There are a lot of different ways you can go in answering that. My sense of it was — and this goes back to when I covered him in 2016, all the way through his presidency and up until the 2020 campaign — I mean, obviously, you can’t cover him like a conventional candidate when he’s telling lies and falsehoods and half-truths and whoppers and so on. You gotta call that stuff out, and that is going to infuriate him, it’s going to infuriate the people who adore him, and as journalists we have to sort of put that to the side and say, “You know what? We have to continue to do our jobs.” The thing that I think became more of an issue during his presidency, and has been since January 6, is this question of how much of a threat does he pose to American democracy? And you can have a big conversation about that, you can argue to which degree he poses a threat to American democracy, but if you take a look at what took place on January 6, the things that he has said since then, I mean I don’t think that is really a debate that needs to be settled at this point. I think it’s something that we have to cover. We have to cover how he poses a threat to American democracy and he is in command of an extremist movement in this country. Now I was tackling that throughout his administration, when he was calling the press the enemy of the people and so on, and it made people a little bit uncomfortable at times. But I think current events have sort of borne out the approach, which is you’ve got to be tough. I try to tell folks I work with, “Don’t go left, don’t go right, go tough, be tough,” and I think that’s what the viewers expect. If we were to sort of be wishy-washy and mamby pamby and tiptoe through the tulips and not call things out, people would be furious with us for doing that. So it calls upon us as journalists, and I’m not sitting here on Mount Olympus or anything telling people what I think about how we should cover the news, I’m just one guy doing my show, and I work at a big network, and there’s a collaborative process, obviously, at CNN. I just think that’s the approach that works best.

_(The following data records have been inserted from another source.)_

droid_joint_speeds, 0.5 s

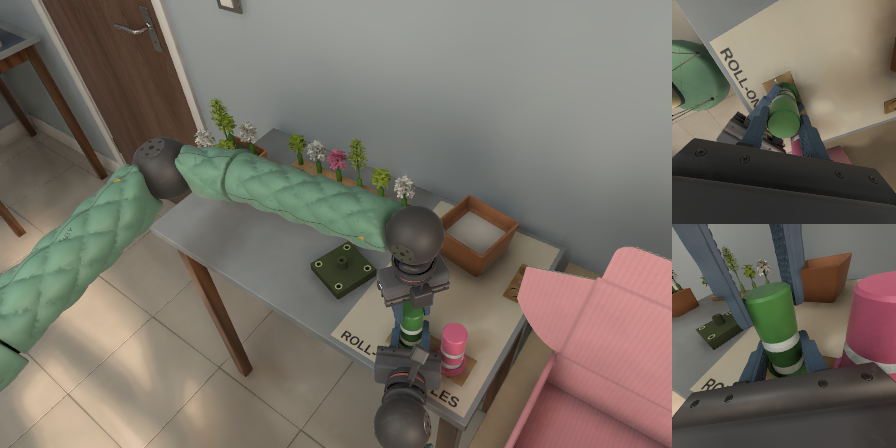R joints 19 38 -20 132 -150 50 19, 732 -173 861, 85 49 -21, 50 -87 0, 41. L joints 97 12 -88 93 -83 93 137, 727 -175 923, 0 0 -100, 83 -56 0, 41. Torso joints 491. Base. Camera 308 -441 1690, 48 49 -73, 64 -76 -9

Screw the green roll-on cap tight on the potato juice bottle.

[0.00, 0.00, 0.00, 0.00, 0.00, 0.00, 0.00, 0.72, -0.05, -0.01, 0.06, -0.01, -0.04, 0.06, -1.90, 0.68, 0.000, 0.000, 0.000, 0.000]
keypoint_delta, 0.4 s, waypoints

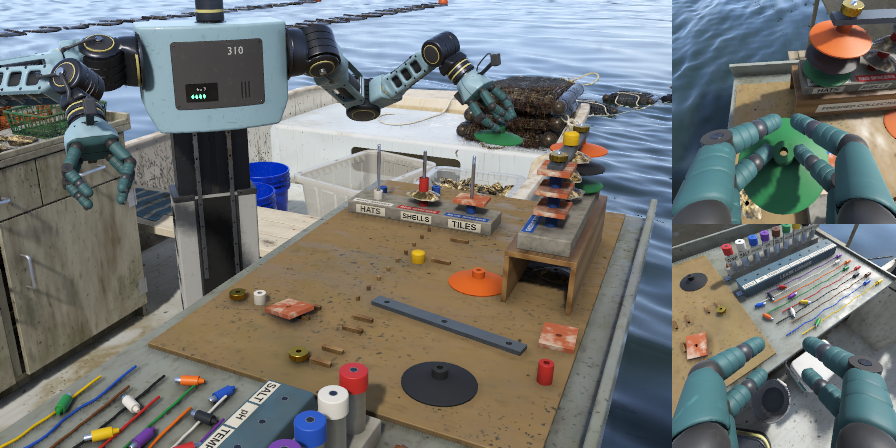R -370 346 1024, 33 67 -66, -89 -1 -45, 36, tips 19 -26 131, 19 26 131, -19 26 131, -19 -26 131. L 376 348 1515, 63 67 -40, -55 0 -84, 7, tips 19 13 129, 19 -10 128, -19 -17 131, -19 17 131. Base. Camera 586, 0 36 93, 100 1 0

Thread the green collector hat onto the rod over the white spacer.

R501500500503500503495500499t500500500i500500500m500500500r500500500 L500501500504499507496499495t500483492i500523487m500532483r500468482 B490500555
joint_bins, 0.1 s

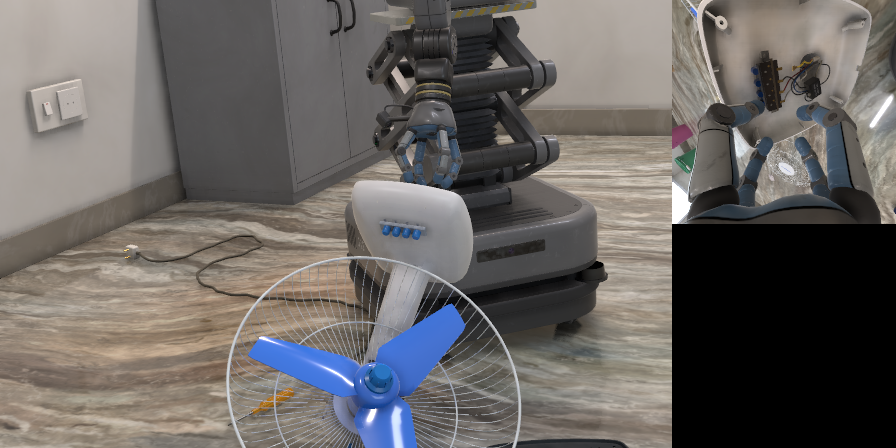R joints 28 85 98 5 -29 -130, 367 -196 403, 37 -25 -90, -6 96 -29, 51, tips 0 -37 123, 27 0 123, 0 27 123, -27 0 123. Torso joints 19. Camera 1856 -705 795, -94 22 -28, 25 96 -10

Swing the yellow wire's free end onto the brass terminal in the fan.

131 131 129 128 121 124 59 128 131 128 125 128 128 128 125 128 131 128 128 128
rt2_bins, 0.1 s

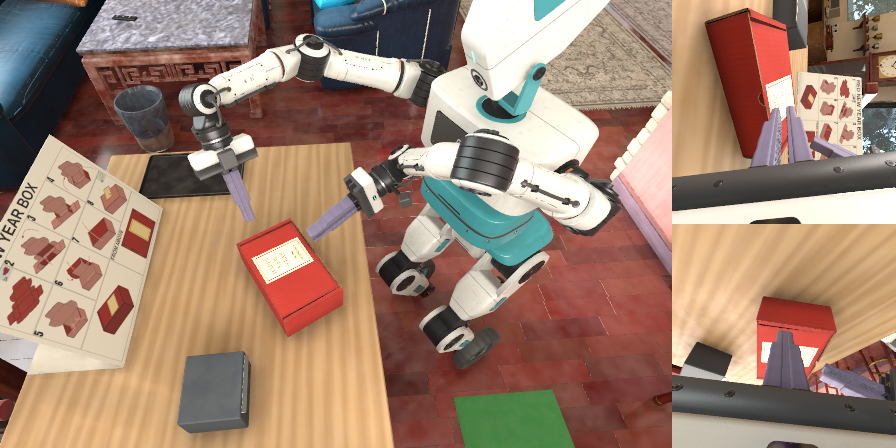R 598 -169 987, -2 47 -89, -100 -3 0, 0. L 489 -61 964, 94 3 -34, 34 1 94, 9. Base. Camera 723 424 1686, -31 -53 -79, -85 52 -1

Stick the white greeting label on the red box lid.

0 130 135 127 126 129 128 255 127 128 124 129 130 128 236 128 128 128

Robert F. Kennedy Jr., who’s running as an independent in 2024, suggested that Joe Biden poses a greater threat to democracy than Trump does. What did you make of that comment?

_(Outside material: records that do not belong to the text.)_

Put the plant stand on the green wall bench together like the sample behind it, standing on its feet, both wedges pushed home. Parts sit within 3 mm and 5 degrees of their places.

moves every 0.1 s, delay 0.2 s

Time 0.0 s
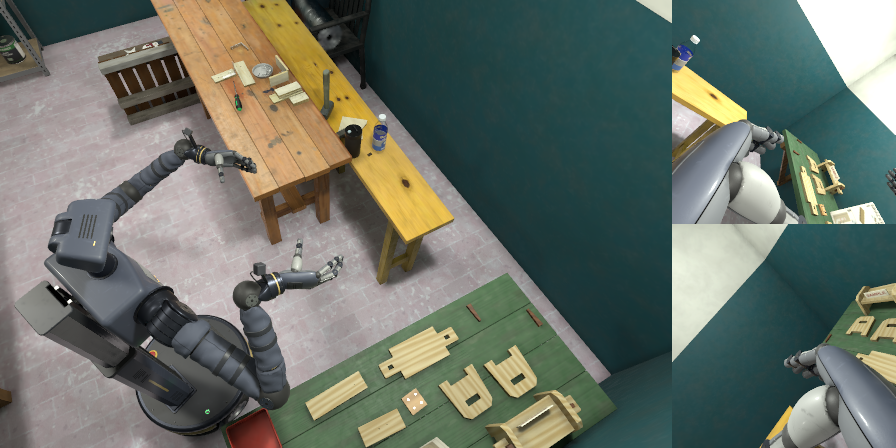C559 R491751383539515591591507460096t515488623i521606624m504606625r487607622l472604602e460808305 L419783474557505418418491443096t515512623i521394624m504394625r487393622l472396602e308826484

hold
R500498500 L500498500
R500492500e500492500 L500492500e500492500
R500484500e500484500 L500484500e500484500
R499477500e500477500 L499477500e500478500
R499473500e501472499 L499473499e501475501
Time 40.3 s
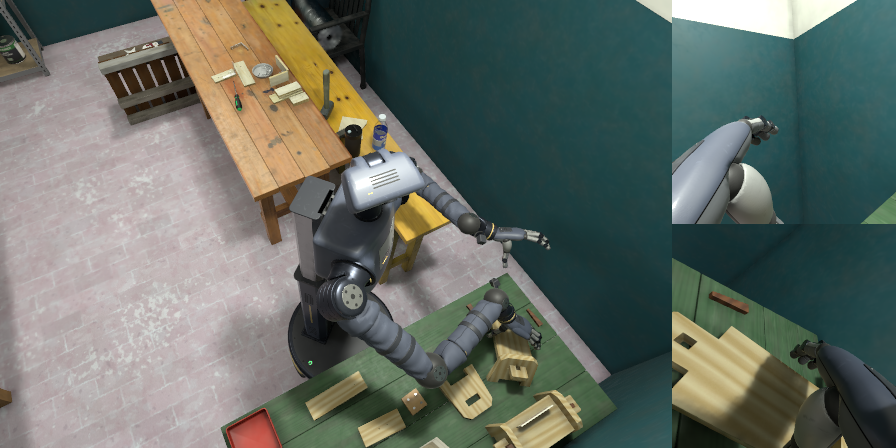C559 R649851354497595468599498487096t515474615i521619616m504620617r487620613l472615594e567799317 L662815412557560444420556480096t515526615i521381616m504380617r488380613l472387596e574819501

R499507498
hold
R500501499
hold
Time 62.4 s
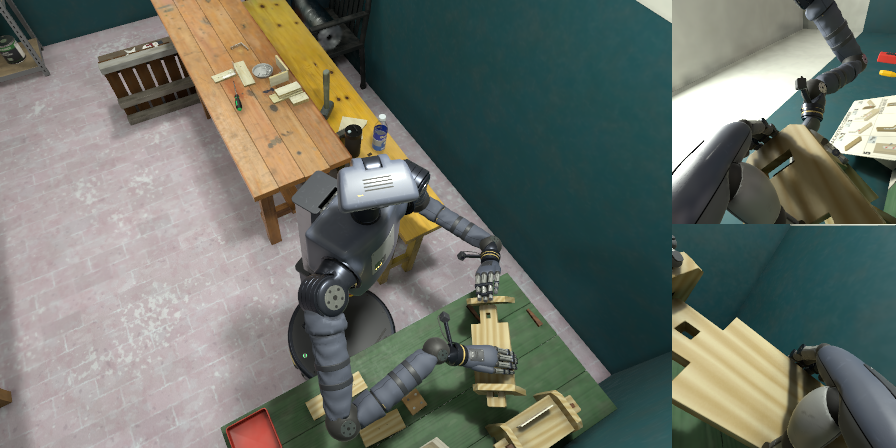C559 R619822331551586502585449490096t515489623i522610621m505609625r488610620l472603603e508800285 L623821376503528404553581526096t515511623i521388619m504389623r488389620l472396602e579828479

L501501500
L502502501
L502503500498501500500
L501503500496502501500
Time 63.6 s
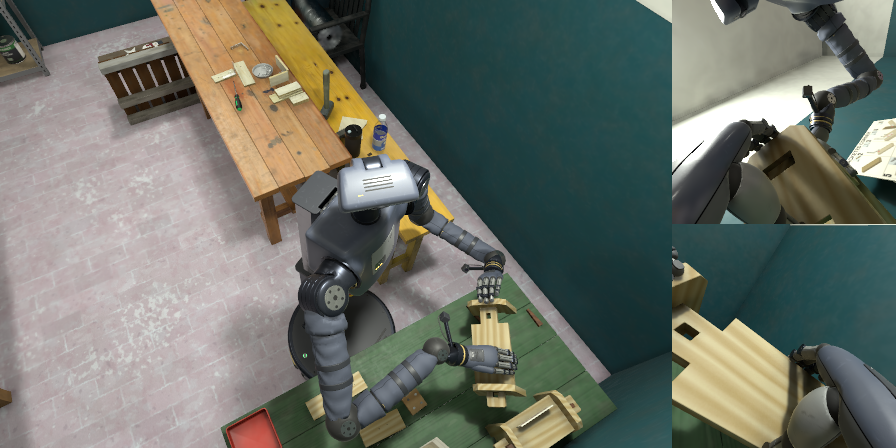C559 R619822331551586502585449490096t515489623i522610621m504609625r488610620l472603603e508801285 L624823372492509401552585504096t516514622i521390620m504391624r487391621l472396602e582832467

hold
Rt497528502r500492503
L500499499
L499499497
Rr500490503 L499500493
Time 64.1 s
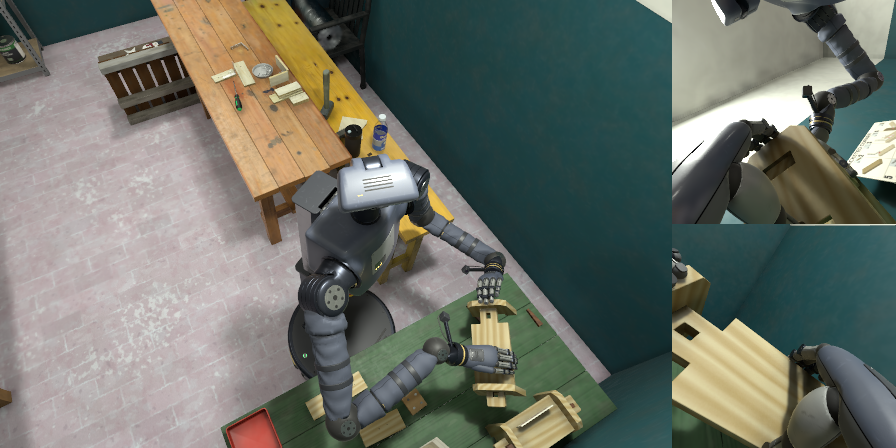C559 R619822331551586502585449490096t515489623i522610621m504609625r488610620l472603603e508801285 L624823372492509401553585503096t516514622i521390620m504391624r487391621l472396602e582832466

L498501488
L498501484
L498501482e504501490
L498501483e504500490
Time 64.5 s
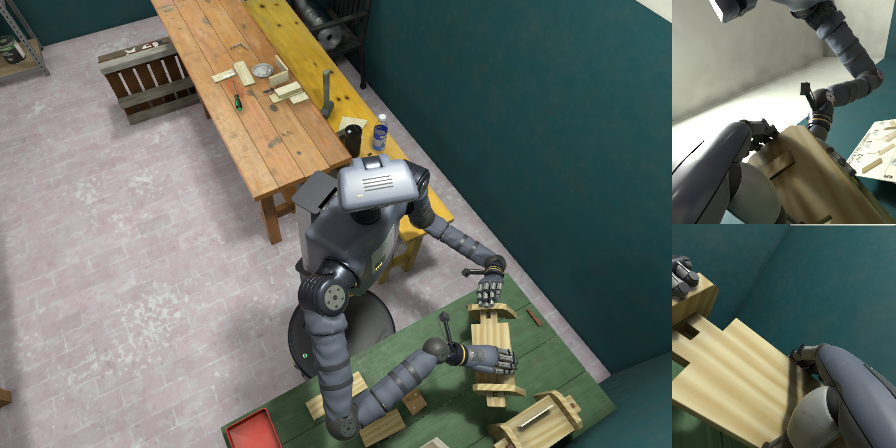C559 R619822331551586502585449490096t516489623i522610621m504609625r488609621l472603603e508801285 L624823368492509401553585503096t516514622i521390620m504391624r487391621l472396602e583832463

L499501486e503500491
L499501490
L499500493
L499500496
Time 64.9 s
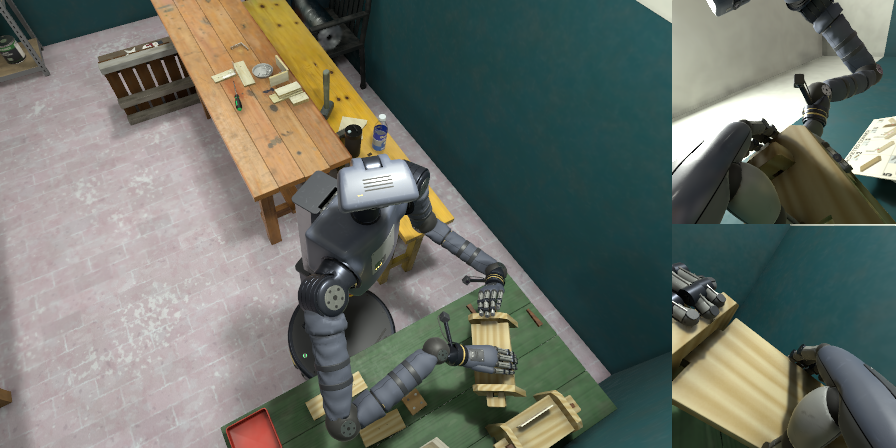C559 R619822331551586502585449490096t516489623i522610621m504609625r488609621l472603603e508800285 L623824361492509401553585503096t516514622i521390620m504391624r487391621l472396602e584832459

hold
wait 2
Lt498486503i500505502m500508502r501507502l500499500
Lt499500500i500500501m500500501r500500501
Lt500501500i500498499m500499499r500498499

He made that to my colleague, Erin Burnett. I mean, obviously, it’s false, and that’s not taking Joe Biden’s point of view here, that’s not taking the Democratic point of view here. The Cleveland Plain Dealer editor-in-chief over there, who put out an op-ed this past weekend, put it best. If you are to compare these two presidents, you can’t say, “Well they both pose equal threats to American democracy.” You can’t say what Robert F. Kennedy said and say, “Joe Biden, it could be argued, poses a greater threat to American democracy.” I mean, that’s just that’s just false. It’s patently false. You could look at the objective facts without any kind of bias or skew on anything and just say that that’s just not the case. I was there at the White House on January 6, I covered Trump when he was not acting when there was an attack on the Capitol. I was talking to officials inside the White House, inside the administration. They were telling me, via background sourcing, that they were quitting, other people were quitting, and I’ve never written about or really talked about that much, but it is one of the darkest days that I’ve ever witnessed in my career covering the news. I never thought I would see a president of the United States just sit there and not do anything when there are people storming the Capitol and saying they wanted to hang the vice president. That episode in and of itself, his efforts to overturn the 2020 election in Georgia, calling the Georgia Secretary of State and all the other things that were going on, alternate slate of electors, I mean you can go on and on and on about this, but just the actions of that day, objectively speaking, factually speaking, without any bias or skew whatsoever, makes him a greater threat to American democracy than Joe Biden. I mean, that’s just looking at the facts of the matter. That’s not somebody coming in and saying, “Hey, this is this is my point of view here.” That’s just looking at the facts.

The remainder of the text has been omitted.